La imagen del gitano —el «pseudo-gitanillo» en frase de Francisco Ayala— cede,
a veces, a la del árabe, al Lorca «africano, envuelto en pañales como un profeta».
Aun después de distanciarse de lo gitano, lo granadino, lo andaluz, y pasar un
año de ascesis publicitaria en Nueva York (1929-1930) será Lorca todavía un
«califa en tono menor»: «Ha sacado su alfanje [y] de un golpe ha segado los
rascacielos de Manhattan».[6] Sea gitano jactancioso, profeta árabe,
o un abigarrado y «aristocrático Camborio dentro de un mono azul de mecánico»

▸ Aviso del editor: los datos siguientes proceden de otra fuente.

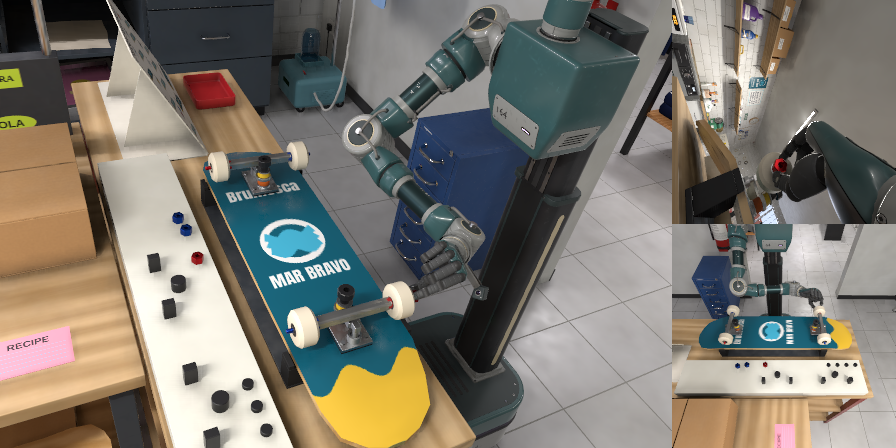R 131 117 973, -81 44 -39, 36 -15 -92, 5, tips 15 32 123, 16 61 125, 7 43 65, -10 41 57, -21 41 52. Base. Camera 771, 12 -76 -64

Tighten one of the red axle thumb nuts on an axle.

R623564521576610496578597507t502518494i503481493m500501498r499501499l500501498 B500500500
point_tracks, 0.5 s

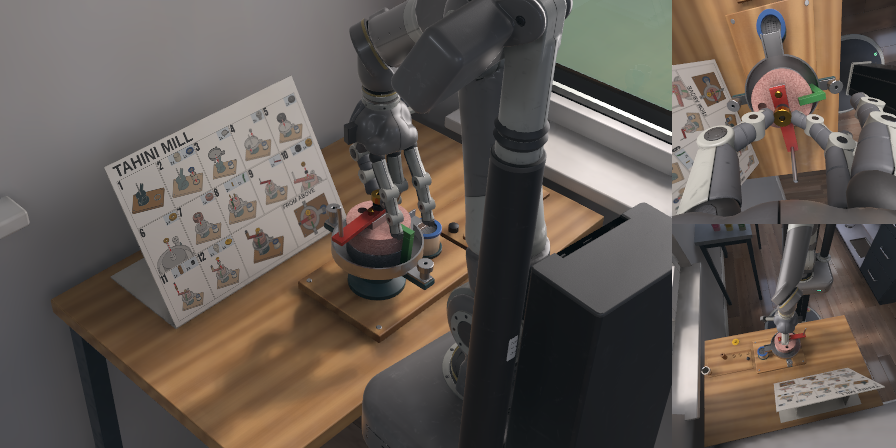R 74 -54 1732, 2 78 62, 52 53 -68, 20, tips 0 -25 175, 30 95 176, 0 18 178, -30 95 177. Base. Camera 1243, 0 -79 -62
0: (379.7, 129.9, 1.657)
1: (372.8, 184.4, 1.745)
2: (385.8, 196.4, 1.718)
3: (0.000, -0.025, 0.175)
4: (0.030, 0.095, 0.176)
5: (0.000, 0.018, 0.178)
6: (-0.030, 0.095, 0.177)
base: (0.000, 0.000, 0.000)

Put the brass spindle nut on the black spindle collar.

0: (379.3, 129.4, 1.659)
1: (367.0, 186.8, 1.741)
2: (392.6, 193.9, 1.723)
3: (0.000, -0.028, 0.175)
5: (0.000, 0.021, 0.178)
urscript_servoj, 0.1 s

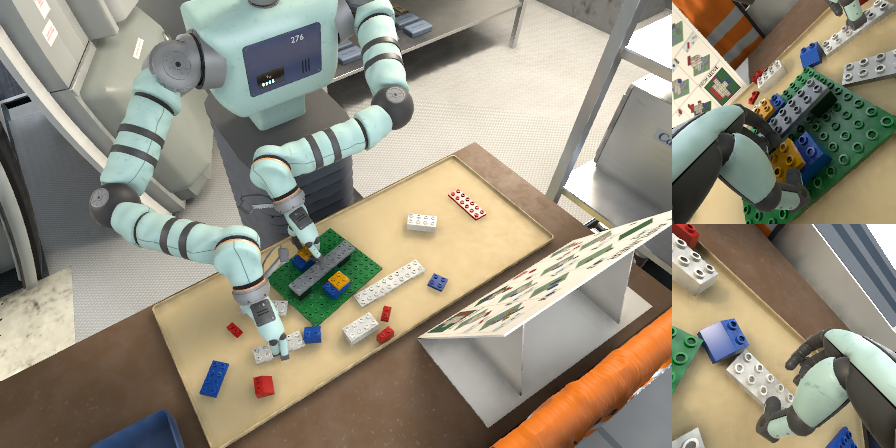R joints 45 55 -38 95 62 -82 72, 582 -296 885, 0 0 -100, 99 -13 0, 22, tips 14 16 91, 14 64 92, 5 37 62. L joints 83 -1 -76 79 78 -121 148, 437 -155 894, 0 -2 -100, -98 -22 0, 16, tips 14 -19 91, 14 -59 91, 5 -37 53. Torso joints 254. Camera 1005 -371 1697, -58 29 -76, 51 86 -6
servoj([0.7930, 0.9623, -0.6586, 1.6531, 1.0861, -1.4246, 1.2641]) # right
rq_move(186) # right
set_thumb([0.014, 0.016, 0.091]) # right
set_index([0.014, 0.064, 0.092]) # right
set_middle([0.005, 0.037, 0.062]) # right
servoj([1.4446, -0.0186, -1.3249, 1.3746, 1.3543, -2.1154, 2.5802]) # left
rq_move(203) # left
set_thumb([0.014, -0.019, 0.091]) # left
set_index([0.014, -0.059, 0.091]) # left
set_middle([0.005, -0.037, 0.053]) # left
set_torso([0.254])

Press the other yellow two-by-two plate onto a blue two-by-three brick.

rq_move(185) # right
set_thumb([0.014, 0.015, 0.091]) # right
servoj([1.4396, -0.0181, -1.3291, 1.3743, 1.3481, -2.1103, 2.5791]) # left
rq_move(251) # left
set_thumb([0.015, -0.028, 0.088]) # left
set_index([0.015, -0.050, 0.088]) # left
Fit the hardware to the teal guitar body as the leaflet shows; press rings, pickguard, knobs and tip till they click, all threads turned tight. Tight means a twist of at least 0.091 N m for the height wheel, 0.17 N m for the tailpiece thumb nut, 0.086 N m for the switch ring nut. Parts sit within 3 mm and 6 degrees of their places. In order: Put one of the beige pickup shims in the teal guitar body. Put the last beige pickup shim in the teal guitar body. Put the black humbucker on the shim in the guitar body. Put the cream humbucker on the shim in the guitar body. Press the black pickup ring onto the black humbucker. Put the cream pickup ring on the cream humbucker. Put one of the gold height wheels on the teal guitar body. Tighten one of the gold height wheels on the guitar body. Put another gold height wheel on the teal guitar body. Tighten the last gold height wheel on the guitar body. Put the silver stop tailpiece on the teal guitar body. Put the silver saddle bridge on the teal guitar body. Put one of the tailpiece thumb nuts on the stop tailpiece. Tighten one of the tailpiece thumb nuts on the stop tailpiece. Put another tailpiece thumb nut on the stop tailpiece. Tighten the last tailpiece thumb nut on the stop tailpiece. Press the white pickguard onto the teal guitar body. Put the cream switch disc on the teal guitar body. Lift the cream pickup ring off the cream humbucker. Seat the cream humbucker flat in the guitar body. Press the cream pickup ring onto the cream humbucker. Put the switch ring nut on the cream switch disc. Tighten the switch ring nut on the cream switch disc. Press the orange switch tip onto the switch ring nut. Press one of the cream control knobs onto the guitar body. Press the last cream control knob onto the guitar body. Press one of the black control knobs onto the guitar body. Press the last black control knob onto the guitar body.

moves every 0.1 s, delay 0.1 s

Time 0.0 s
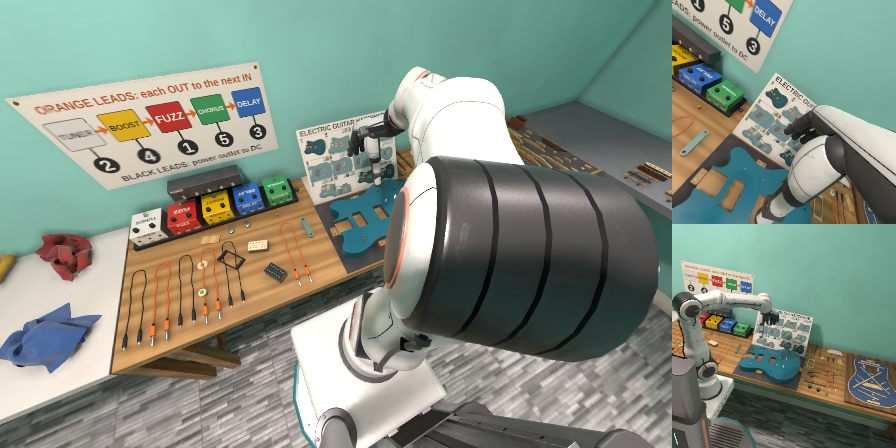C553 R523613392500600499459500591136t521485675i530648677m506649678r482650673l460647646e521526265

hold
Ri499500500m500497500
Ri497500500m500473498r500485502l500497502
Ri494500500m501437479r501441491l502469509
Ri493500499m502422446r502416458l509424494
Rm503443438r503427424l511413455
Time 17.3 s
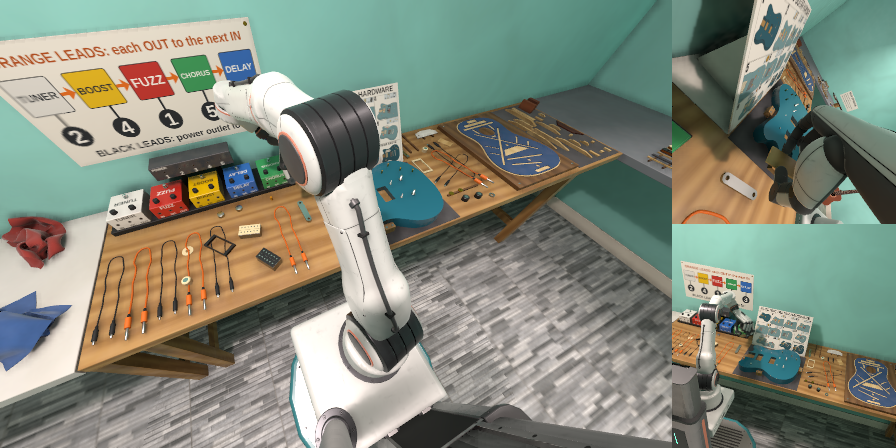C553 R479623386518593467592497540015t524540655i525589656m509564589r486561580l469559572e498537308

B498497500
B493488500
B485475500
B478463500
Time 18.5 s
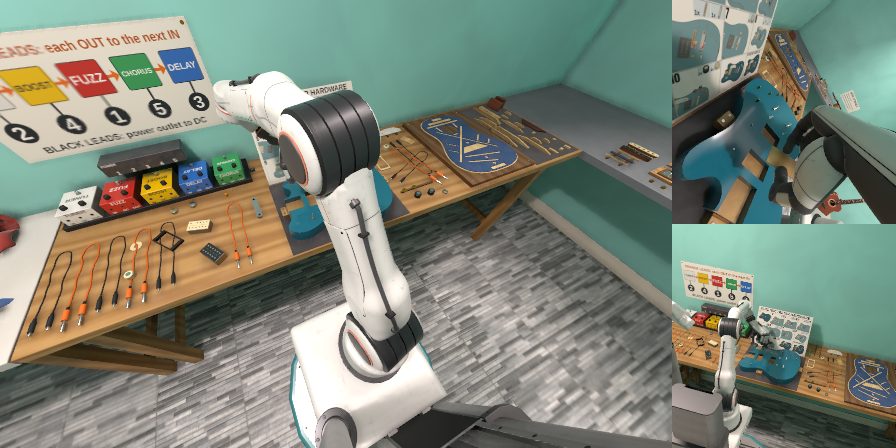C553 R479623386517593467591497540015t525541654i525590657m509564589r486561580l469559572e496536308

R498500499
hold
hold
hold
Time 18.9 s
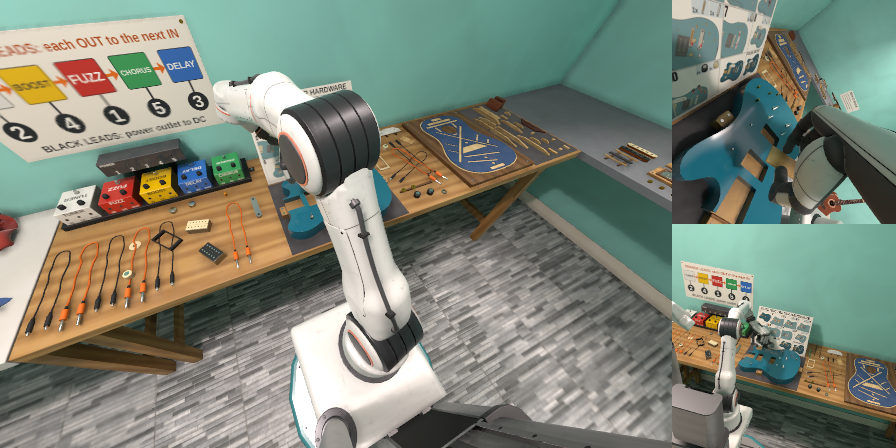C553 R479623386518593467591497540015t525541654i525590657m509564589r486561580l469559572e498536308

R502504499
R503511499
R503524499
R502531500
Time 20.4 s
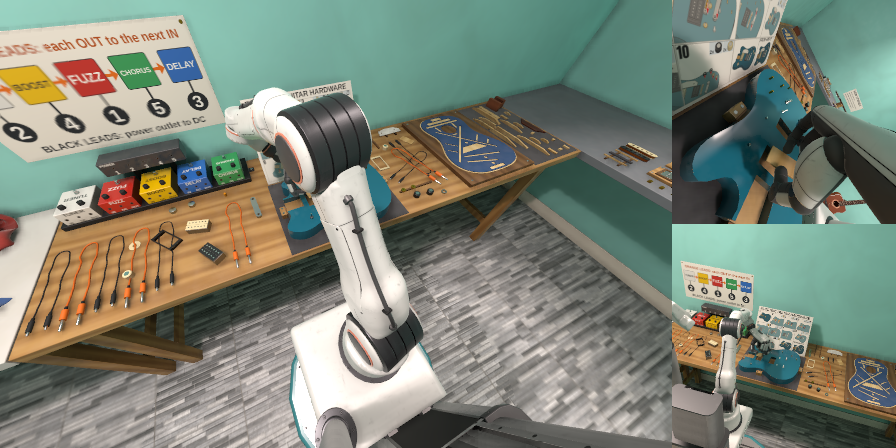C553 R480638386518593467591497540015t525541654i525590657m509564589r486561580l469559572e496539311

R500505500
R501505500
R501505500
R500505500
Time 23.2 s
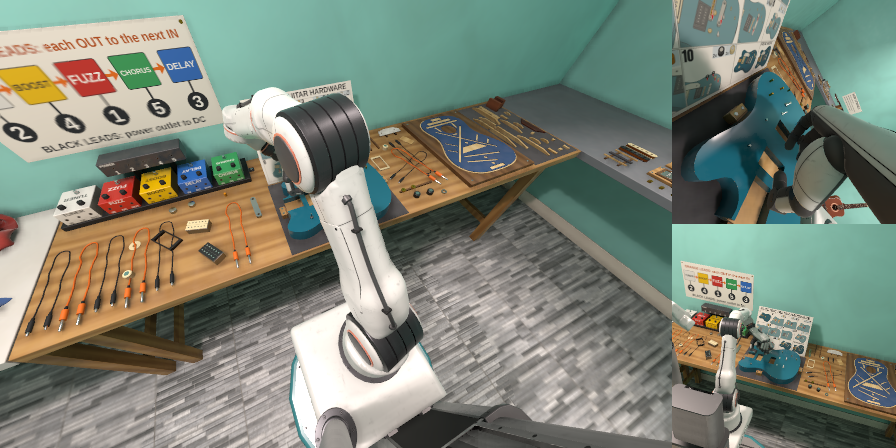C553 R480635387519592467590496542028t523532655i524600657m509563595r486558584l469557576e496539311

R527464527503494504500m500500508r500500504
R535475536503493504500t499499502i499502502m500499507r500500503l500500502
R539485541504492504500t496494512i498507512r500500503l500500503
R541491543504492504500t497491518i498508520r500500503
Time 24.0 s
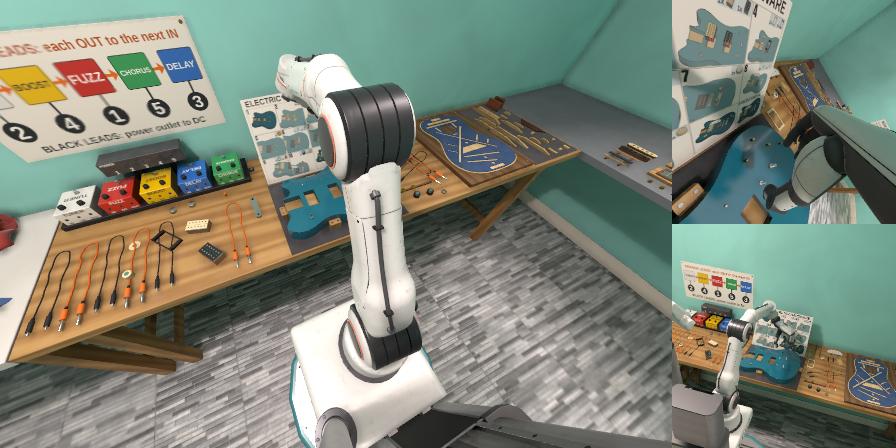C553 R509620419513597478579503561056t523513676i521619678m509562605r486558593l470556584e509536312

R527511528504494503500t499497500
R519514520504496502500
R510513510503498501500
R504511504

(el del grupo teatral La Barraca), Lorca es, durante su segunda salida al
extranjero —Buenos Aires y Montevideo, 1933-1934—, un poeta «esencial»; con un
«españolismo acentuado»; es un «purísimo ejemplo del granadinismo más
granadinamente granadino, hombre mediterráneo soñoliento y guerrero».
Igual
de nauseabunda es la imagen del poeta como niño ingenuo. «Federico es un niño»,
comenta Pablo Neruda en una entrevista reimpresa en este tomo. «Un niño grande.
Todo lo hace a impulsos de su generosidad y su impulsividad de su corazón.» Se
multiplican las referencias no sólo a su aspecto «extraordinariamente joven»
(en 1935, cuando tiene 36 años, pasa por un «muchachón» de 26; en 1931, con 32
años, aparenta 22), sino a lo «infantil» de su carácter. Se habla de su «cara
infantil», su «risa infantil», su «candor infantil», su «infantil deseo»: en
fin, el «niño grande» —autor de Yerma
o del Diván del Tamarit— exhibe todo
tipo «de finas infantilidades» y muestra toda «la espontaneidad de que [es]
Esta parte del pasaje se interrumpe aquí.